- Net sales increased to $55.1 million for the quarter and $210.9 million for the full year, compared to $45.0 million and $158.4 million in the prior year periods, respectively
- Income before income taxes increased to $6.4 million for the quarter and $27.5 million for the full year, compared to $5.3 million and $18.5 million in the prior year periods, respectively
- GAAP diluted earnings per share increased to $0.60 for the quarter and $2.09 for the full year, compared to $0.22 and $1.12 in the prior year periods, respectively
- Backlog stood at $121.6 million, reflecting strong conversion to revenue during the quarter
THE WOODLANDS, Texas--BUSINESS WIRE--
Perma-Pipe International Holdings, Inc. (NASDAQ: PPIH) today announced financial results for the fourth quarter and 2025 fiscal year ended January 31, 2026.
“For the three months ended January 31, 2026, net sales were $55.1 million, an increase of $10.1 million, or 22.4%, compared to $45.0 million in the same quarter of the prior year. Growth was driven by higher sales volumes in both the Middle East and North America. Gross profit was $17.3 million, up $2.1 million from $15.2 million last year, reflecting higher activity levels. Selling, general and administrative expenses increased slightly to $10.3 million from $9.7 million, primarily due to higher payroll costs, partially offset by lower bonus costs. The Company’s effective tax rate (“ETR”) was 12.3%, compared to 32.1% in the prior-year quarter, reflecting the impact of product mix across various tax jurisdictions. As a result, net income attributable to common stock was $4.9 million, an increase of $3.1 million, or 172.2%, compared to $1.8 million in the fourth quarter of fiscal 2024,” noted President and CEO Saleh Sagr.
“For the year ended January 31, 2026, net sales were $210.9 million, an increase of $52.5 million, or 33.1%, compared to $158.4 million in the prior year period. The increase was primarily attributable to higher sales volumes in both the Middle East and North America. Gross profit was $69.5 million, compared to $53.2 million in the prior year period, reflecting increased activity levels. Selling, general and administrative expenses were $40.1 million, up from $32.9 million, due to higher payroll and professional fees, including approximately $1.0 million related to Sarbanes-Oxley Section 404 compliance in connection with our transition from a non-accelerated filer to an accelerated filer. This also includes a one-time compensation charge of approximately $2.0 million related to the departure of the previous CEO. The Company’s effective tax rate was 24.9%, compared to 29.1% in the prior-year period. The change in the Company's effective tax rate reflects product mix across various tax jurisdictions and the Company’s overall reduction in its effective tax rate for the year was partially offset by the impact of a tax limitation related to the one-time charge associated with the prior CEO’s departure. Net income attributable to common stock was $17.0 million, an increase of $8.0 million, or 88.9%, compared to $9.0 million in fiscal 2024,” Mr. Sagr commented.

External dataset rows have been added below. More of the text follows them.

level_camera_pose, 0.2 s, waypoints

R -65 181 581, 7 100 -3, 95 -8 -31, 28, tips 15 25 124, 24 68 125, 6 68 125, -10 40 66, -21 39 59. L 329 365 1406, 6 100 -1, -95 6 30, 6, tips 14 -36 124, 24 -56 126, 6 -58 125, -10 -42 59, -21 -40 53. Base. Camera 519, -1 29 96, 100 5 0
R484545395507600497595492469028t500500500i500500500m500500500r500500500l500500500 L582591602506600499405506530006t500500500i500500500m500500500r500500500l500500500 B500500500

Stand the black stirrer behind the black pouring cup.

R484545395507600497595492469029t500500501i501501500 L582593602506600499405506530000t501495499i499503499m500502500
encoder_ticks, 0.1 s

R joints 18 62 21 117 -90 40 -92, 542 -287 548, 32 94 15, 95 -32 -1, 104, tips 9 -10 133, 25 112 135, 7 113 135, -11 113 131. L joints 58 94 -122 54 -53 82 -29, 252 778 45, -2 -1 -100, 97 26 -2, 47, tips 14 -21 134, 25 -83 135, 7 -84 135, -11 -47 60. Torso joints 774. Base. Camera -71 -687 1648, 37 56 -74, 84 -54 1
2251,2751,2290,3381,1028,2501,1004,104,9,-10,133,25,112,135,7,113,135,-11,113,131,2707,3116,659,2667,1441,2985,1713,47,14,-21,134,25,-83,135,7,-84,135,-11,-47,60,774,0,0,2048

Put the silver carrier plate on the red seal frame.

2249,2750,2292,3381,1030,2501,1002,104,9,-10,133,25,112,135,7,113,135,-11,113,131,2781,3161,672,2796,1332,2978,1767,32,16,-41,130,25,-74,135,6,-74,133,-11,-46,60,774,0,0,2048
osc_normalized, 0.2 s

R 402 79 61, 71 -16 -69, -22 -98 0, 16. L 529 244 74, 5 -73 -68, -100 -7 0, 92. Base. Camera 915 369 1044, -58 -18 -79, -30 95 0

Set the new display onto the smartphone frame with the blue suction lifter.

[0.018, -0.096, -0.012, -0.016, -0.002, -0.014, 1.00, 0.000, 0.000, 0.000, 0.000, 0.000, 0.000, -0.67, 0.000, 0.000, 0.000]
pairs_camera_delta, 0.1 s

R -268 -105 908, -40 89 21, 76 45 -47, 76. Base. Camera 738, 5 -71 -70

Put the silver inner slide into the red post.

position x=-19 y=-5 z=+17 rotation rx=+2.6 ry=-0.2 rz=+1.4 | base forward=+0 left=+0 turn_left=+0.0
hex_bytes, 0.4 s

President and CEO Saleh Sagr added: “Our backlog stood at $121.6 million as of January 31, 2026. This reflects strong operational execution as we successfully accelerated the conversion of existing sales orders into realized revenue. Our backlog remains at historically strong levels. We continue to see meaningful multi-regional expansion, particularly across North America and the Middle East, reinforcing sustained global demand for our solutions.”

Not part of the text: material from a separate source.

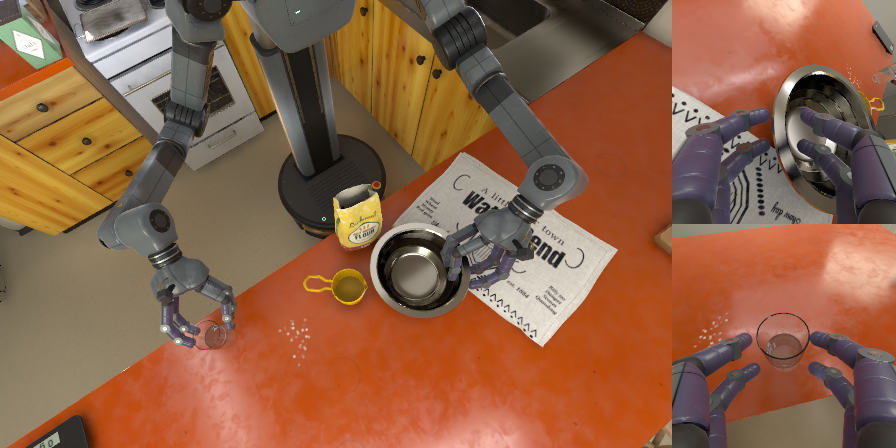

“Our fiscal 2025 results represent a landmark achievement for the Company. Total revenues of $210.9 million and net income attributable to common stockholders of $17.0 million mark our highest level of earnings in the Company’s modern operating history, driven not only by strong top-line growth but also by improved margins. This record performance was driven by broad-based strength across our global footprint, with significant growth contributions from the Middle East and North America. Our ability to scale across these diverse markets while maintaining disciplined margin performance has enabled us to convert top-line momentum into meaningful bottom-line value for our shareholders.”
“To sustain this trajectory, we have entered into a long-term lease for a new production facility in Ohio (AI data centers). This strategically located hub will serve as a primary logistics center for the Northeast and New England corridors, enabling us to localize production for our district heating and cooling offerings and capture additional regional market share. The region’s favorable and flexible labor environment further enhances our operational agility.”
“Supporting our long-term growth strategy, we also finalized a new credit facility with J.P. Morgan Chase. This agreement represents a watershed moment for the Company. We have standardized our borrowing platform globally at significantly improved terms. This transition optimizes our cost of capital while providing the liquidity necessary to support the next phase of our global expansion,” Mr. Sagr continued.
“With record earnings as our foundation and a modernized capital structure as our fuel, we enter the remainder of 2026 with strong confidence in our ability to scale our global operations and drive meaningful shareholder returns,” Mr. Sagr concluded.
2025 Results
Net sales were $210.9 million for the fiscal year ended January 31, 2026, an increase of $52.5 million, or 33.1%, from $158.4 million in the prior year. The growth was primarily driven by higher sales volumes across our key markets in the Middle East, Canada, and the United States
Gross profit was $69.5 million, or 33% of net sales, compared to $53.2 million, or 34% of net sales, in the prior year. The $16.3 million was driven by higher sales volumes and consistent gross margins globally.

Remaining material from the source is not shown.